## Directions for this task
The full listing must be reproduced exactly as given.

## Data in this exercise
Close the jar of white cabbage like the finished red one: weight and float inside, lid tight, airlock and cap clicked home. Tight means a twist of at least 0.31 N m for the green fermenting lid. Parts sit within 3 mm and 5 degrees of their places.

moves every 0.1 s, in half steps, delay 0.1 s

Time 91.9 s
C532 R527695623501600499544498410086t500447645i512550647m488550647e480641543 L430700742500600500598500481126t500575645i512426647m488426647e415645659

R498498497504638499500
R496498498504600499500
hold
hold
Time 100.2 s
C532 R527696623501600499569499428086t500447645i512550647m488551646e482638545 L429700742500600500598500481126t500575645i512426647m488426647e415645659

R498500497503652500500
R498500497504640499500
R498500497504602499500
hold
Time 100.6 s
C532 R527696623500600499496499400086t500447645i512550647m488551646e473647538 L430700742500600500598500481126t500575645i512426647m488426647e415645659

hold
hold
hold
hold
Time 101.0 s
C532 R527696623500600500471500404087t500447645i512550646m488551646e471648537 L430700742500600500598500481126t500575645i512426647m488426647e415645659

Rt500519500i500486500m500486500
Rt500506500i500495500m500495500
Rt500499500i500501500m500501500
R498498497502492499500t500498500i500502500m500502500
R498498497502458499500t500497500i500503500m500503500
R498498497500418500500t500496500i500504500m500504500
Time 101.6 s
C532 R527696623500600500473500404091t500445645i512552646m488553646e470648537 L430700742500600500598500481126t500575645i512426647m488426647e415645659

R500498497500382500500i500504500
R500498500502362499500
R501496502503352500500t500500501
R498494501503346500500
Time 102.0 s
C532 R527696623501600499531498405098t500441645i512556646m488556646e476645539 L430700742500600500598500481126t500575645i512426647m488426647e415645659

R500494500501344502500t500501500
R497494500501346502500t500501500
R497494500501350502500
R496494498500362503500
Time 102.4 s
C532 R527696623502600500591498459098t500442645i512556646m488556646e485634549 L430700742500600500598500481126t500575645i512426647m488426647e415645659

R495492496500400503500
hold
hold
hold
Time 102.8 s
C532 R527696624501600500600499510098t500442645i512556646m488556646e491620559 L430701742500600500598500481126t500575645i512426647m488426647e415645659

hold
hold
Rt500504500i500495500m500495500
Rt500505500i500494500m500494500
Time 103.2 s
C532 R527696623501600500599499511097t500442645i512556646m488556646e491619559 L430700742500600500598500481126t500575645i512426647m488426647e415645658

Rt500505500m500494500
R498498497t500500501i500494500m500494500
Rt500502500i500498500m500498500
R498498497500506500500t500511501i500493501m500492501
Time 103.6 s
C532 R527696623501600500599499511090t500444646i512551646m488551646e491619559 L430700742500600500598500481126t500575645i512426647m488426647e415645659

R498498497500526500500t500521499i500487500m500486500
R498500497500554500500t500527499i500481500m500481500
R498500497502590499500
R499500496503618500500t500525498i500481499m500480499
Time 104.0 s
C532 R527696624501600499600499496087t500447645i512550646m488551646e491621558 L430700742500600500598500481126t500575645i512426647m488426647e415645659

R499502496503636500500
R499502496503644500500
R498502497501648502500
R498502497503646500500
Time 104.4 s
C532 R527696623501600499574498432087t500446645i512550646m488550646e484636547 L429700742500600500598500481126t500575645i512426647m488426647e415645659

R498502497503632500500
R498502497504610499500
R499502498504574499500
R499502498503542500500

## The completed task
Close the jar of white cabbage like the finished red one: weight and float inside, lid tight, airlock and cap clicked home. Tight means a twist of at least 0.31 N m for the green fermenting lid. Parts sit within 3 mm and 5 degrees of their places.

moves every 0.1 s, in half steps, delay 0.1 s

Time 91.9 s
C532 R527695623501600499544498410086t500447645i512550647m488550647e480641543 L430700742500600500598500481126t500575645i512426647m488426647e415645659

R498498497504638499500
R496498498504600499500
hold
hold
Time 100.2 s
C532 R527696623501600499569499428086t500447645i512550647m488551646e482638545 L429700742500600500598500481126t500575645i512426647m488426647e415645659

R498500497503652500500
R498500497504640499500
R498500497504602499500
hold
Time 100.6 s
C532 R527696623500600499496499400086t500447645i512550647m488551646e473647538 L430700742500600500598500481126t500575645i512426647m488426647e415645659

hold
hold
hold
hold
Time 101.0 s
C532 R527696623500600500471500404087t500447645i512550646m488551646e471648537 L430700742500600500598500481126t500575645i512426647m488426647e415645659

Rt500519500i500486500m500486500
Rt500506500i500495500m500495500
Rt500499500i500501500m500501500
R498498497502492499500t500498500i500502500m500502500
R498498497502458499500t500497500i500503500m500503500
R498498497500418500500t500496500i500504500m500504500
Time 101.6 s
C532 R527696623500600500473500404091t500445645i512552646m488553646e470648537 L430700742500600500598500481126t500575645i512426647m488426647e415645659

R500498497500382500500i500504500
R500498500502362499500
R501496502503352500500t500500501
R498494501503346500500
Time 102.0 s
C532 R527696623501600499531498405098t500441645i512556646m488556646e476645539 L430700742500600500598500481126t500575645i512426647m488426647e415645659

R500494500501344502500t500501500
R497494500501346502500t500501500
R497494500501350502500
R496494498500362503500
Time 102.4 s
C532 R527696623502600500591498459098t500442645i512556646m488556646e485634549 L430700742500600500598500481126t500575645i512426647m488426647e415645659

R495492496500400503500
hold
hold
hold
Time 102.8 s
C532 R527696624501600500600499510098t500442645i512556646m488556646e491620559 L430701742500600500598500481126t500575645i512426647m488426647e415645659

hold
hold
Rt500504500i500495500m500495500
Rt500505500i500494500m500494500
Time 103.2 s
C532 R527696623501600500599499511097t500442645i512556646m488556646e491619559 L430700742500600500598500481126t500575645i512426647m488426647e415645658

Rt500505500m500494500
R498498497t500500501i500494500m500494500
Rt500502500i500498500m500498500
R498498497500506500500t500511501i500493501m500492501
Time 103.6 s
C532 R527696623501600500599499511090t500444646i512551646m488551646e491619559 L430700742500600500598500481126t500575645i512426647m488426647e415645659

R498498497500526500500t500521499i500487500m500486500
R498500497500554500500t500527499i500481500m500481500
R498500497502590499500
R499500496503618500500t500525498i500481499m500480499
Time 104.0 s
C532 R527696624501600499600499496087t500447645i512550646m488551646e491621558 L430700742500600500598500481126t500575645i512426647m488426647e415645659

R499502496503636500500
R499502496503644500500
R498502497501648502500
R498502497503646500500
Time 104.4 s
C532 R527696623501600499574498432087t500446645i512550646m488550646e484636547 L429700742500600500598500481126t500575645i512426647m488426647e415645659

R498502497503632500500
R498502497504610499500
R499502498504574499500
R499502498503542500500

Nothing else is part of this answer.